UK

Ministers rip up protections for torture victims and asylum seekers in processing centres

Ministers are ripping up protections for torture victims and asylum seekers arriving on small boats, while quadrupling the time they can be held at controversial processing centres.

Immigration minister Robert Jenrick has quietly rewritten the law governing short-term holding facilities such as Manston to dramatically downgrade standards of healthcare, legal advice, communications and sleeping conditions.

Charities have accused the government of making it “easier to get away with horrors” that saw a man die of diphtheria last month with the changes.

Experts fear that victims of torture will not be identified after crossing the Channel, because obligations to report concerns about torture, suicidal ideas, mental health or any person “injuriously affected by continued detention” are being removed.

The changes were lodged as a statutory instrument without debate in parliament, or a public announcement, on Thursday and will come into force on 5 January.

They will mean that migrants can be held at Manston for four days and in worse conditions, without the government breaking the law.

Ministers came under pressure over major overcrowding at Manston in the autumn, when it emerged that some asylum seekers were being detained far beyond the 24-hour legal limit, while sleeping on the floor of tents.

A lawyer who works on unlawful detention cases told The Independent the move was part of a pattern of the government making “constant amendments in response to legal challenges”.

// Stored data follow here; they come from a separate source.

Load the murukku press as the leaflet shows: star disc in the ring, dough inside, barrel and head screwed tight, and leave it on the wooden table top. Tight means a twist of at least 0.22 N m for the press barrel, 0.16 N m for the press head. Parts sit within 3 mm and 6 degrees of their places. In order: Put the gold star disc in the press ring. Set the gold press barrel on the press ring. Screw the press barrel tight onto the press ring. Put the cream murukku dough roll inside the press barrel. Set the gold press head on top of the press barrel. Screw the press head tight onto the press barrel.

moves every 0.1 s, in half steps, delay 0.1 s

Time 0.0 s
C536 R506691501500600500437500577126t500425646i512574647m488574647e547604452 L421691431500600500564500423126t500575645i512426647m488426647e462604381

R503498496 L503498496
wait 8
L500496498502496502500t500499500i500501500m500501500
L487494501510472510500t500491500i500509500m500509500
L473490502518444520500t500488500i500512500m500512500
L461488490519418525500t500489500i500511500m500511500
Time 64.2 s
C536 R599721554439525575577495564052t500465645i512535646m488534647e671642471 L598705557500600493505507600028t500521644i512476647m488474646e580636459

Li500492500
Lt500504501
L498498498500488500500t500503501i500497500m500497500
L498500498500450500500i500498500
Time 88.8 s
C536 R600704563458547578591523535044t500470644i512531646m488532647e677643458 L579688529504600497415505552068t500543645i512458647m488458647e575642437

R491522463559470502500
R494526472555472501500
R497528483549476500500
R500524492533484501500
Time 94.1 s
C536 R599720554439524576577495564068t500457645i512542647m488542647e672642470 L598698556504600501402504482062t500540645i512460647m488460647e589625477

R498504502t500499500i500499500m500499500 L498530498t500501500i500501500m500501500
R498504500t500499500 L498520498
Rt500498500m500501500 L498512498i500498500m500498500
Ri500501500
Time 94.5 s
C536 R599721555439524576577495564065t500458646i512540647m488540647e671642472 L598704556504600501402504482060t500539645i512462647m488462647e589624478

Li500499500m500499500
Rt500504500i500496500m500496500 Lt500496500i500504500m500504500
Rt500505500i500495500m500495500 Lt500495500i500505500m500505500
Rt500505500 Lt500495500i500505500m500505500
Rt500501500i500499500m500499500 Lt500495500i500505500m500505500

“All they are doing is making it lawful to do things that were previously unlawful,” added the solicitor, who did not want to be named. “There’s a reason these policies were created in the first place.”

The 2018 rules being changed have been used in numerous successful challenges by migrants and asylum seekers who were unlawfully detained by the government, and The Independent understands that individual cases have seen the Home Office pay up to £40,000 in compensation.

A pre-action letter said The Short-term Holding Facility Rules 2018 meant that migrants could only be held for 24 hours at Manston without a formal extension in “exceptional circumstances”, and had to be granted confidential meetings with lawyers, access to mobile phones, and internet access.

All of those entitlements are being downgraded for a new category of detention centre, which the government has labelled a “residential holding room”.

The new law says people can be detained for 96 hours, or longer if authorised by the home secretary in “exceptional circumstances”, up on the previous 24 hours.

Sweeping changes have been made to healthcare requirements, with a clause stating that detainees must be medically screened within two hours changed to make the time period 24 hours, or longer if “not possible”.

Medics will only have to identify “any immediate risk to health” and review the person’s detention – a dramatic downgrade on the 2018 law, which specified that they must report anyone whose health would be affected by continued detention or the conditions.

It said that anyone suspected of having suicidal intentions had to be reported to a manager and cared for, and that “concerns that a detained person may have been a victim of torture” must be formally raised.

Formal reports had to be drawn up into any identified cases and sent to the Home Office, while staff made “any special arrangements necessary”.

Asylum seekers will only be legally entitled to medical care if they “become ill or sustain an injury”, whereas the previous law mandated “access to a healthcare professional” for anyone who asked.

The new law states that the size, lighting, heating, ventilation and fittings of facilities are “adequate for health”, cutting out parts of the 2018 law that mandated storage and the ability to communicate with staff.